We gaan nu controleren of het geheel van rietladen en staanders zuiver vlak is en we corrigeren
dat zonodig.
Neem de rietlade bij het handvat en trek het heel langzaam een klein stukje naar je toe. Als de
rietlade vlak is, zullen de staanders tegelijk of nagenoeg gelijk van de buffers vrij komen en ook
tegelijk de buffers raken, wanneer je de staanders er weer tegenaan laat rusten.
Wanneer de staanders niet op hetzelfde moment van de buffers vrijkomen, staat de rietlade iets
scheef in het getouw en je kunt dit corrigeren met de kartonnen strookjes uit het beslagzakje.
De rietstaander die het laatst van de buffer vrijkomt als je de lade naar voren trekt, is degene
waar je een of meer kartonnen strookjes in de keep tussen onderlade en staander moet steken.
Plaats de rietlade in het getouw; door hem schuin
te houden leid je hem eerst langs de ene en dan
langs de andere zijregel.

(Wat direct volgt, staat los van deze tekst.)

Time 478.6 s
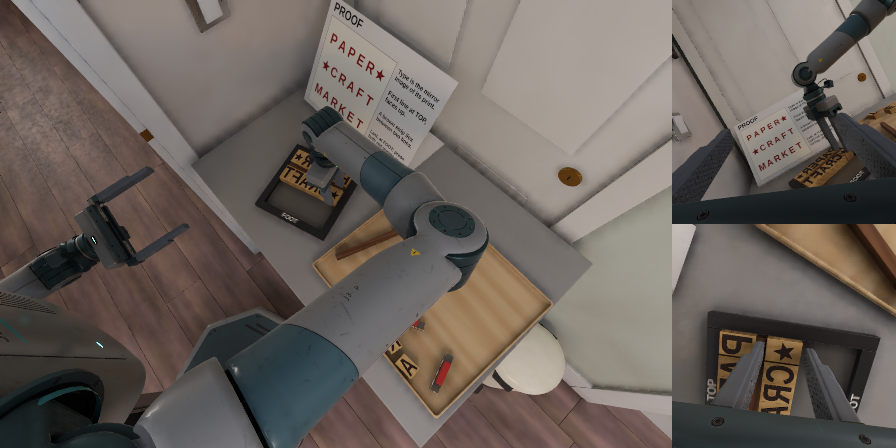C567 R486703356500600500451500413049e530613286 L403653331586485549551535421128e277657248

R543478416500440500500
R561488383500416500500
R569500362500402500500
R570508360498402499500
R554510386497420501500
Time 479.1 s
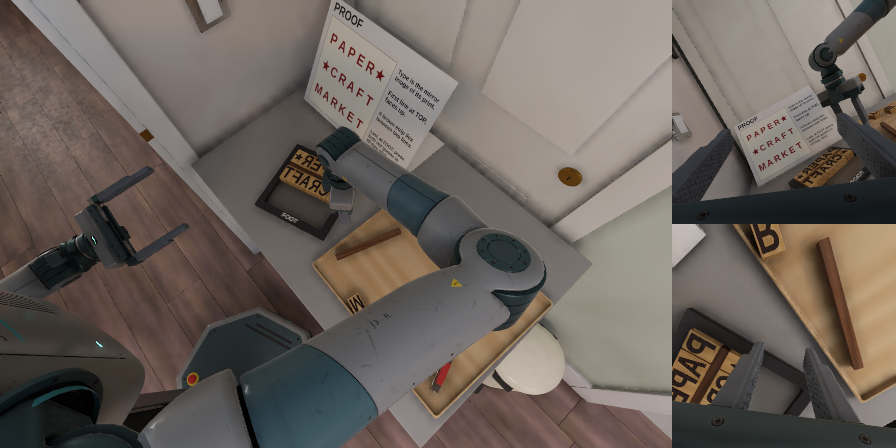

Plaats de
scharnierhaken in de sleuven van de onderste
zijregels.
Monteer het handvat op de bovenrietlade.
Tussen de kop van de houtdraadbout en de
rietlade plaats je een ring, evenals tussen de
afstandsbus en de rietlade. Tussen de bus en het
handvat komt geen ring en je draait de bout zo
strak aan dat de bus net in het hout van het
handvat dringt.
Monteer de bovenrietlade met de slotbouten met
ring en vleugelmoer. Let er op dat de ring onder
de vleugelmoer komt en niet tussen rietlade en
staander.
Als je na het aandraaien van de vleugelmoer met
een hamer op de kop ban de slotbout tikt, kun je
de vleugelmoer opnieuw aandraaien. Herhaal dit
tot de kop volledig aangetrokken is.